A message to our customers about the Meltdown and Spectre vulnerabilities
January 5, 2018
By Jim Hoover, Infor Chief Information Security Officer
This week, the world became aware of two major vulnerabilities, “Meltdown” and “Spectre,” that impact a large majority of computer processors. The vulnerabilities were discovered in late 2017 by teams of researchers who alerted major processor makers such as Intel, AMD, and ARM. The vulnerabilities that have been identified are fundamental designs within the chip architectures and must be addressed at the OS level on every system.
Because Infor software runs mission-critical functions for our customers, we work tirelessly to maintain the highest levels of security and uptime. We deploy “defense in depth” measures, which means we use multiple layers of security that protect customer data even if one layer is breached via a vulnerability such as Meltdown.
For our customers where the use of our software/applications is in their own environment or a non-Infor environment, we highly recommend you apply the recommended patches as soon as practical. As always, we recommend customers do not place sensitive data into our Help Desk environments, including Infor Xtreme.
For customers using our SaaS environments, Infor is working with our partners Amazon Web Services (AWS) and Google Compute Platform (GCP) to ensure your information is fully protected. All environments have been patched by AWS and GCP at the hypervisor level, and Infor is working on patching at the OS level as patches are made available. To that end, Infor may need to schedule maintenance that goes beyond what you had experienced in the past to perform patches on every SaaS environment to ensure full protection against this threat. Note the urgency of these patches will limit the ability for our customers to refuse to accept some maintenance windows.
We have prepared the following FAQ for customers.
Is Infor impacted by CVE-2017-5715, CVE-2017-5753, and CVE-2017-5754?
As with most organizations, Infor is impacted and is actively addressing.
Is Infor’s IaaS impacted?
Infor utilizes the AWS and Google Compute Platform (GCP) environment as our IaaS providers, and they have finished addressing the issues in all Amazon EC2 and GCP instances.
More information about how AWS is addressing the issue can be found here: https://aws.amazon.com/security/security-bulletins/.
Google stated the following: “GCP has already been updated to prevent all known vulnerabilities.”
Are any Infor customers currently exposed to this issue?
Infor is taking urgent action to address these vulnerabilities. Customers should expect maintenance window requests that they wouldn’t have seen in the past. Customers are also reminded that urgent security patches to address critical vulnerabilities should be expected in the world’s current threat landscape, and that security is paramount.
What is Infor doing to protect customers?

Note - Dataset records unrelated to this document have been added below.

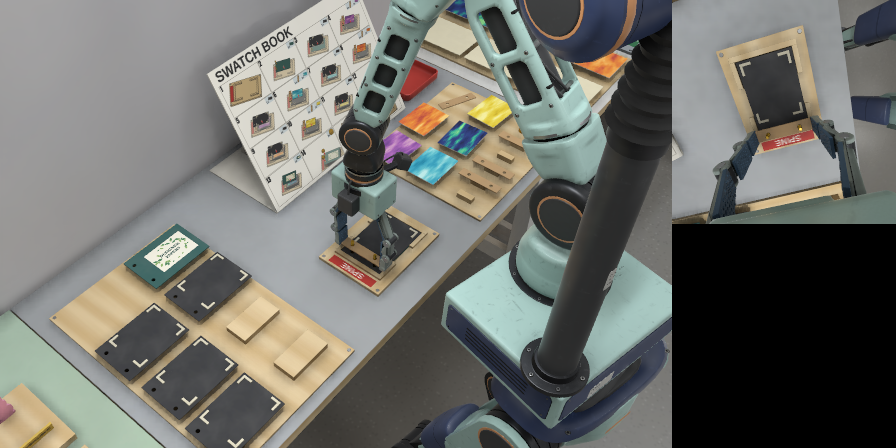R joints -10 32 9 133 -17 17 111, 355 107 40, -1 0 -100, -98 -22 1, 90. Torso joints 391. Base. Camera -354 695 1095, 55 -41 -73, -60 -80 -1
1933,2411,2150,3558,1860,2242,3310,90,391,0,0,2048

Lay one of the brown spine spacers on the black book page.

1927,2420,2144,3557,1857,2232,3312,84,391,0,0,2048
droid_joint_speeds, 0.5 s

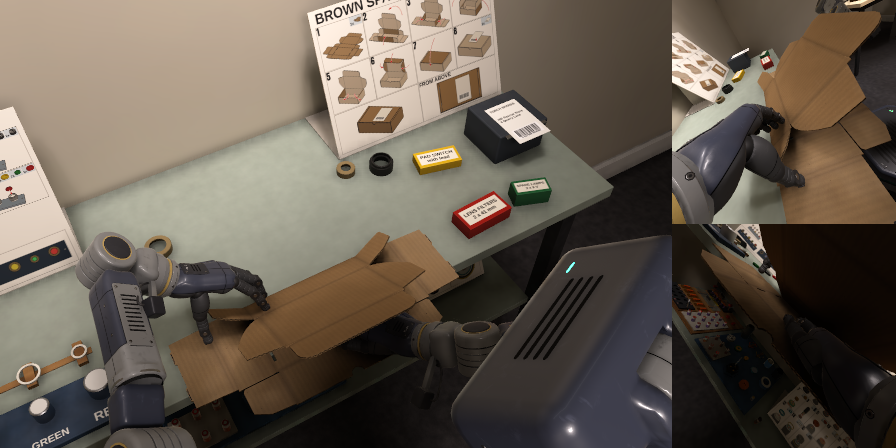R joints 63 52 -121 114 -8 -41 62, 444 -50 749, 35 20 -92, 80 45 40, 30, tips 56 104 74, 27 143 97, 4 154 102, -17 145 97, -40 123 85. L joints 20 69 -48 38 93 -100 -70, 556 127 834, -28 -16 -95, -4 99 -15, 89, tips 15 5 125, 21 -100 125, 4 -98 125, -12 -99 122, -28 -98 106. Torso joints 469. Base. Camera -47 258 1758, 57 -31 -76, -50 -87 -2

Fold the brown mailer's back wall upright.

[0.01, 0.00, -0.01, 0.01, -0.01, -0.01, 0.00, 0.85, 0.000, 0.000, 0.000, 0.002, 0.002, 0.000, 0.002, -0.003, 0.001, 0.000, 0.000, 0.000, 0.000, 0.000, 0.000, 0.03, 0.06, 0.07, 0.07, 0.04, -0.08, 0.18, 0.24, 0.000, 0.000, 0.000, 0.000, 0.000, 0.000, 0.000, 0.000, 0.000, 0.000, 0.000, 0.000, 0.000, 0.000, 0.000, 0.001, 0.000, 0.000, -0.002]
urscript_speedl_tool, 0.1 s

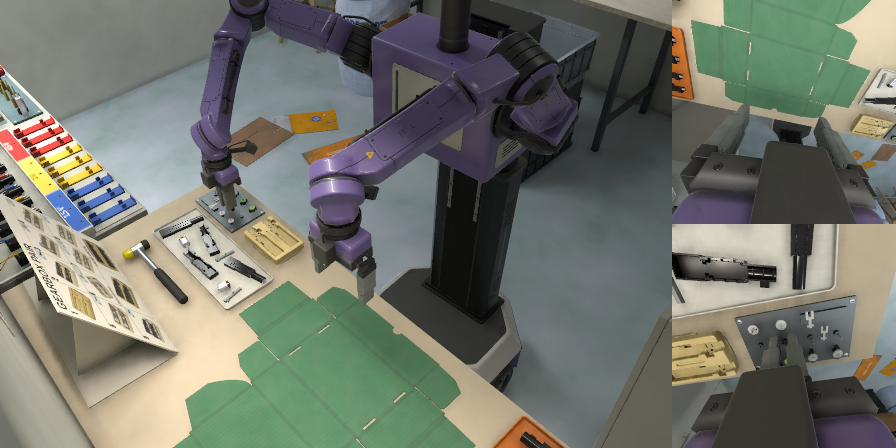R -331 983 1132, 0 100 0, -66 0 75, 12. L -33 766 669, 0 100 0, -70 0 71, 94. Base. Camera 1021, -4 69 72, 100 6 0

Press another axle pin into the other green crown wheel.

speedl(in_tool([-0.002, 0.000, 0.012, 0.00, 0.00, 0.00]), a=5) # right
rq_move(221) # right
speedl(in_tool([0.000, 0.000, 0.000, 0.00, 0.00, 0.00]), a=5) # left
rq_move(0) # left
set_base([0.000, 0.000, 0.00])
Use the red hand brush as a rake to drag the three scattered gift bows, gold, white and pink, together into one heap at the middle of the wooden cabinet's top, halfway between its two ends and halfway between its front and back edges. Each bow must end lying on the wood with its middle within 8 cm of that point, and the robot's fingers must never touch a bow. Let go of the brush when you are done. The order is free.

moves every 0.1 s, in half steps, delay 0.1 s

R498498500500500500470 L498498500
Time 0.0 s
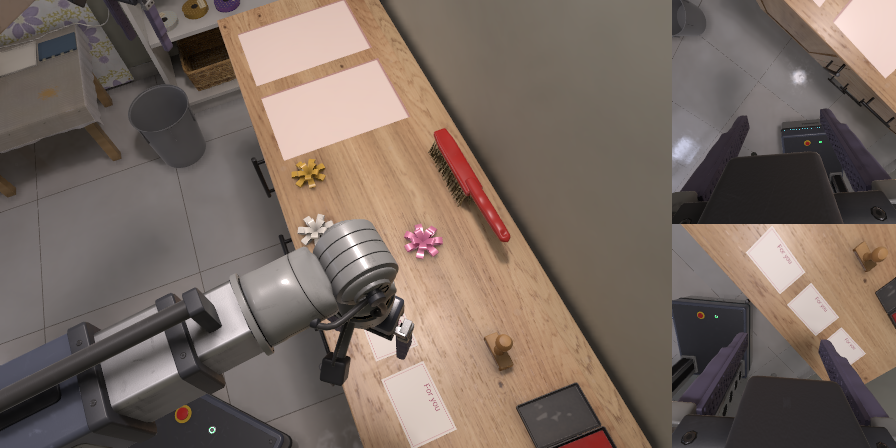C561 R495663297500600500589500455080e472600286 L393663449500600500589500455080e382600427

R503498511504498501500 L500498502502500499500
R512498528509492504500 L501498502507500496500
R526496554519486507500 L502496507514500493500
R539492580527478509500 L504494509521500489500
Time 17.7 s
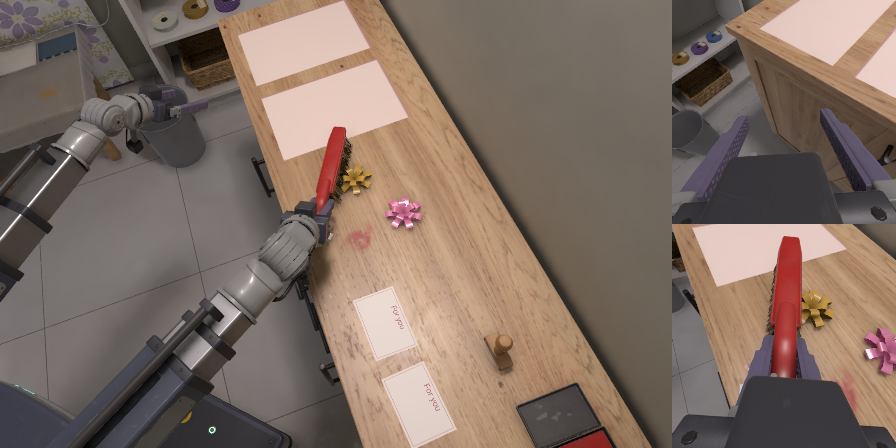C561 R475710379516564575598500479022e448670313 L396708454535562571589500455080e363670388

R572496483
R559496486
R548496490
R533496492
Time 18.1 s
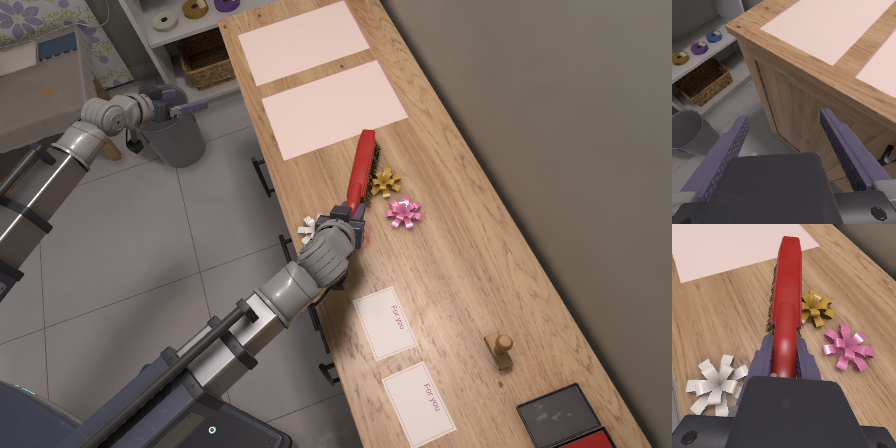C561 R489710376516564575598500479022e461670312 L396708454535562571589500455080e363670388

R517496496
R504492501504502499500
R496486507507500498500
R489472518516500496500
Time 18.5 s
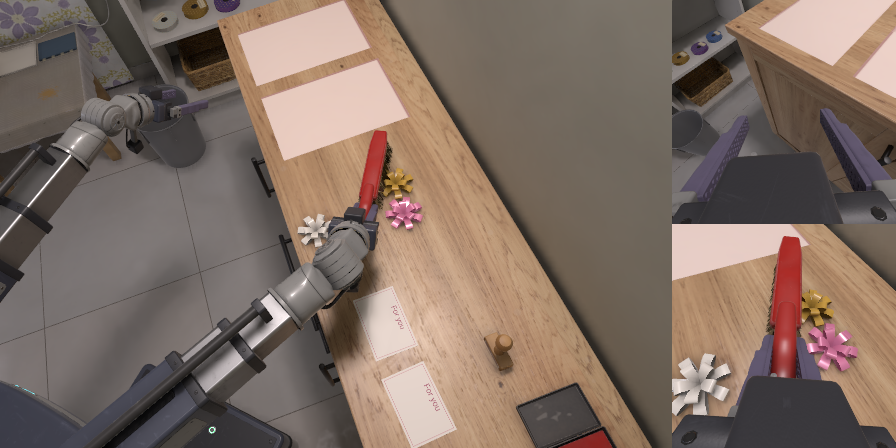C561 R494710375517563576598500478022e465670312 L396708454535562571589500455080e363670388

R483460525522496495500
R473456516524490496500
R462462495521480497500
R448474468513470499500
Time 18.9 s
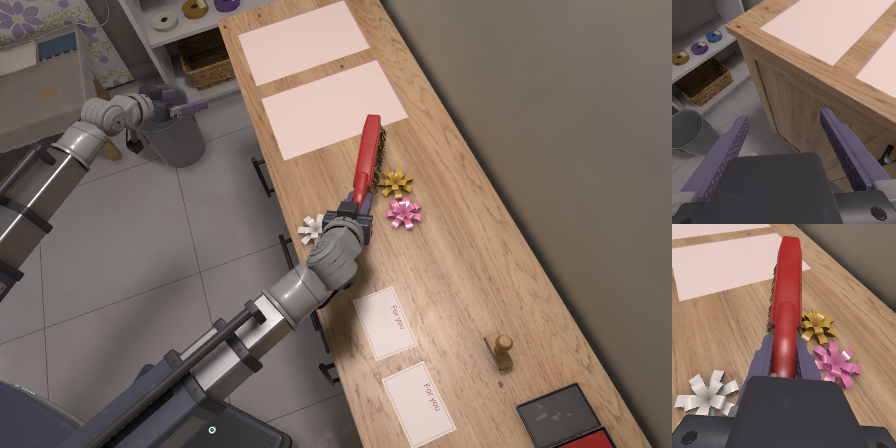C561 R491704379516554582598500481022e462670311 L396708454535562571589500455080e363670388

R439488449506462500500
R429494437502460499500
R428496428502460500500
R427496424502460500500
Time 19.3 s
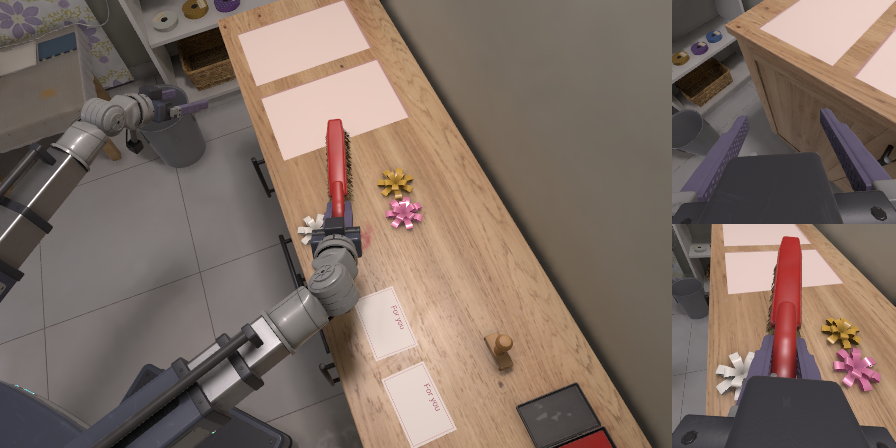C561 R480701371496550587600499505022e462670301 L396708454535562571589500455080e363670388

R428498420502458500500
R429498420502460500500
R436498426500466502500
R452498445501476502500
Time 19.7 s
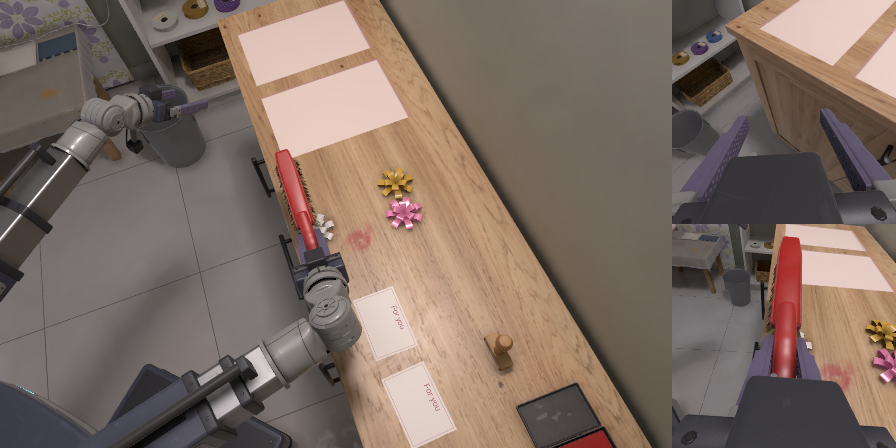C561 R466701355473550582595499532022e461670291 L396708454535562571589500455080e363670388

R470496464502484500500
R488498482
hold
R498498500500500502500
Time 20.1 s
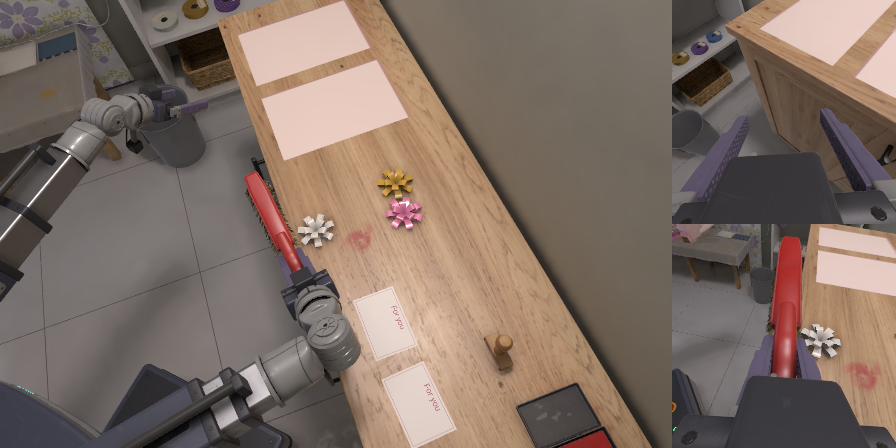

Customer security is Infor’s top priority, and Infor utilizes “defense in depth” measures in constructing systems to limit damage that could occur by exploiting a single vulnerability. Infor has implemented multiple layers of security controls to protect customers from this attack that requires an exploit to run locally on the target system.
Has this issue been exploited?
We are not aware of any exploits at Infor.
Are there any customer actions required?
Yes, for on-premise customers. Those customers should patch their systems as soon as practical.
When Infor applies the updates, or customers apply the operating system patches, will there be performance impact?
Infor doesn’t expect meaningful performance impacts for most customers. However, we are monitoring our SaaS solutions, and if any performance impact is noted, Infor will address to insure we continue to meet reasonable and contractual requirements.
What are next steps?
For SaaS customers, as patches are made available by operating system and other vendors (e.g., Microsoft, RedHat, etc.), Infor Cloud Operations & Customer Success Teams will be providing communications around the specific scheduling and maintenance windows to apply them.